视觉语言模型依赖词汇:视觉细节遭忽视,语义锚点成主导
VLMs Need Words: Vision Language Models Ignore Visual Detail In Favor of Semantic Anchors
April 2, 2026
作者: Haz Sameen Shahgir, Xiaofu Chen, Yu Fu, Erfan Shayegani, Nael Abu-Ghazaleh, Yova Kementchedjhieva, Yue Dong
cs.AI
摘要
视觉语言模型(VLMs)在广泛的多模态任务中展现出卓越性能。然而,在需要细粒度视觉感知的任务上,即使所需信息已存在于其内部表征中,这类模型仍常常表现不佳。本研究揭示,这一能力鸿沟源于其狭窄的训练流程——该流程侧重于将视觉信息迁移至文本空间。因此,VLMs仅能对可映射到语言空间已知概念的视觉实体进行推理,导致视觉对应性任务及涉及新颖视觉实体的推理等以视觉为核心的任务难以得到有效支持。这种局限性严重制约了VLMs的多模态能力,因为它们不得不依赖对无法映射到文本表征的视觉实体进行脆弱且易产生幻觉的文本描述。我们通过视觉对应性任务验证了这一现象:当要求VLMs检测两幅图像中的匹配实体时,在语义、形状和人脸对应性任务上的测试表明,模型对可命名实体的处理效果远优于不可命名实体。机制分析显示,Logit Lens技术证实VLMs会为可命名实体显式分配语义标签,并生成比不可命名实体更独特的对应标记。进一步实验表明,为未知实体赋予任意命名能提升性能,而针对特定任务的微调可在不依赖语言先验的情况下实现更强的泛化能力。我们的研究结果表明,当前VLMs在视觉任务上的失败反映了其训练过程中习得的捷径策略,而非多模态架构的根本性局限。
English
Vision Language Models (VLMs) achieve impressive performance across a wide range of multimodal tasks. However, on some tasks that demand fine-grained visual perception, they often fail even when the required information is present in their internal representations. In this work, we demonstrate that this gap arises from their narrow training pipeline which focuses on moving visual information to the textual space. Consequently, VLMs can only reason about visual entities that can be mapped to known concepts in the language space, leaving vision-focused tasks such as visual correspondence and reasoning about novel visual entities poorly supported. As a result, VLMs are severely limited in several important multimodal capabilities because they rely on brittle, hallucinated textual descriptions of visual entities that they cannot map to textual representations. We verify this behavior through visual correspondence tasks, in which VLMs must detect matching entities between two images.
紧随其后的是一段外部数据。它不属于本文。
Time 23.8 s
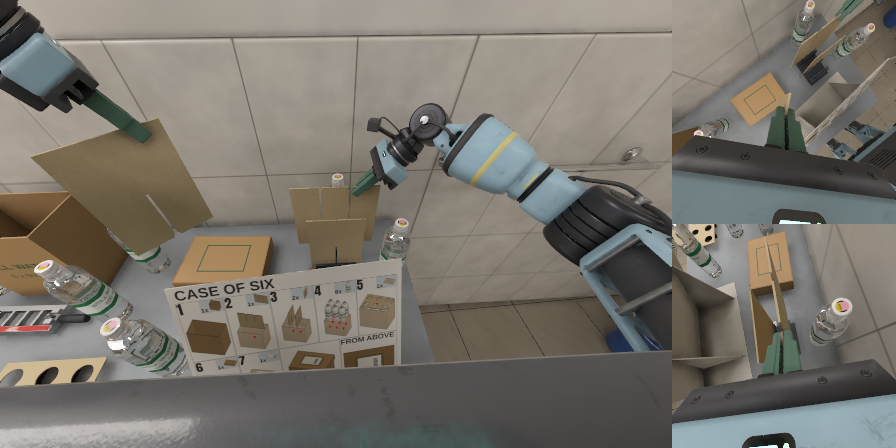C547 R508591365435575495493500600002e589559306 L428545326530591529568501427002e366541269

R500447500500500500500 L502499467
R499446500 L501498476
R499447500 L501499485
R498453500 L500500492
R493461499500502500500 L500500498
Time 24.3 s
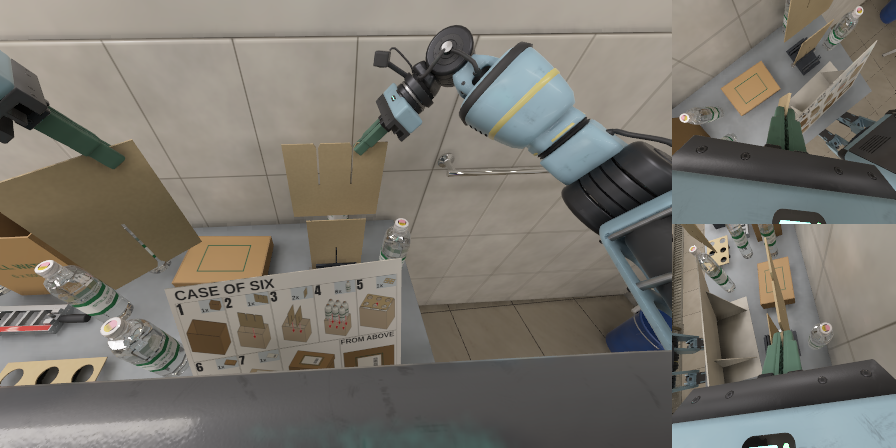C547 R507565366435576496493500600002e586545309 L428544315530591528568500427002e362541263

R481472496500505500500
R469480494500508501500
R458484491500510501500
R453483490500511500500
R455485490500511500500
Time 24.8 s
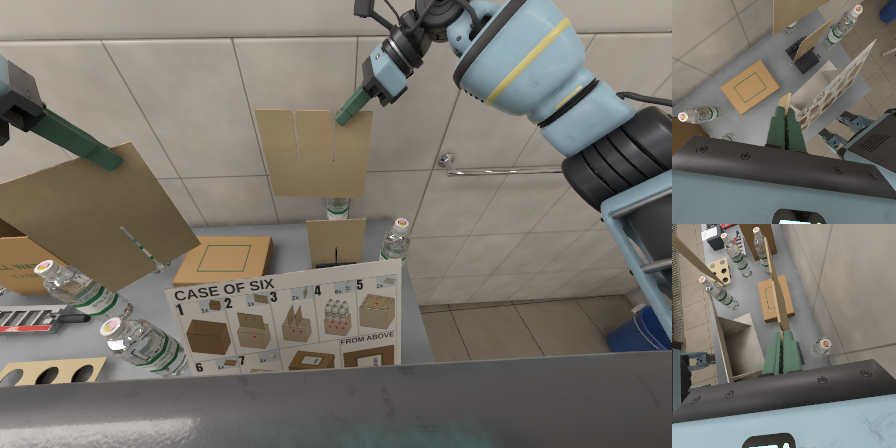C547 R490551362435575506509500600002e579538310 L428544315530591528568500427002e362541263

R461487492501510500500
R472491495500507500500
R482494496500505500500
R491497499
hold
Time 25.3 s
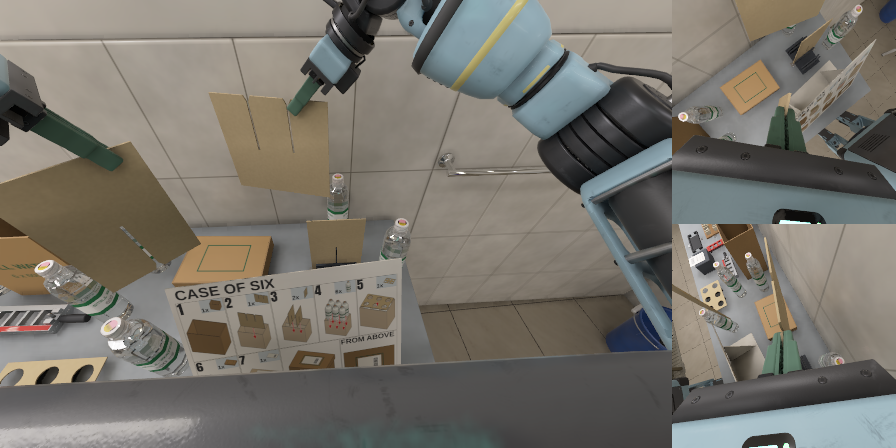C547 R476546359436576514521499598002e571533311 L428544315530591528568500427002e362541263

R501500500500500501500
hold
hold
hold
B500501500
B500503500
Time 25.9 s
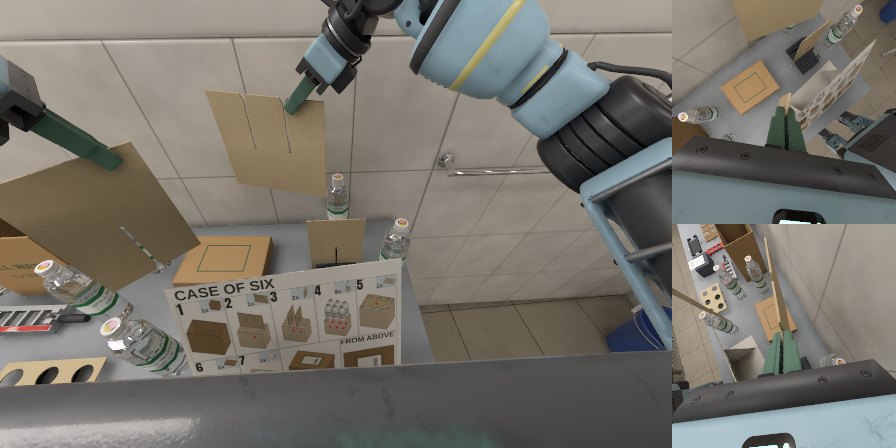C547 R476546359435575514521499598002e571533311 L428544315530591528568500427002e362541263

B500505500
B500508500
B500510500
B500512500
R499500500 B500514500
Testing across semantic, shape, and face correspondence tasks, we find that VLMs perform much better when the relevant entities are nameable in language than when they are unnameable. Mechanistically, our Logit Lens analyses confirm that VLMs explicitly assign semantic labels to nameable entities and surface more unique corresponding tokens compared to unnameable entities. Furthermore, we show that teaching completely arbitrary names for unknown entities improves performance, yet task-specific finetuning yields even stronger generalization without relying on language priors. Our findings suggest that current VLM failures on visual tasks reflect learned shortcuts from their training, rather than a fundamental limitation of multimodal architectures.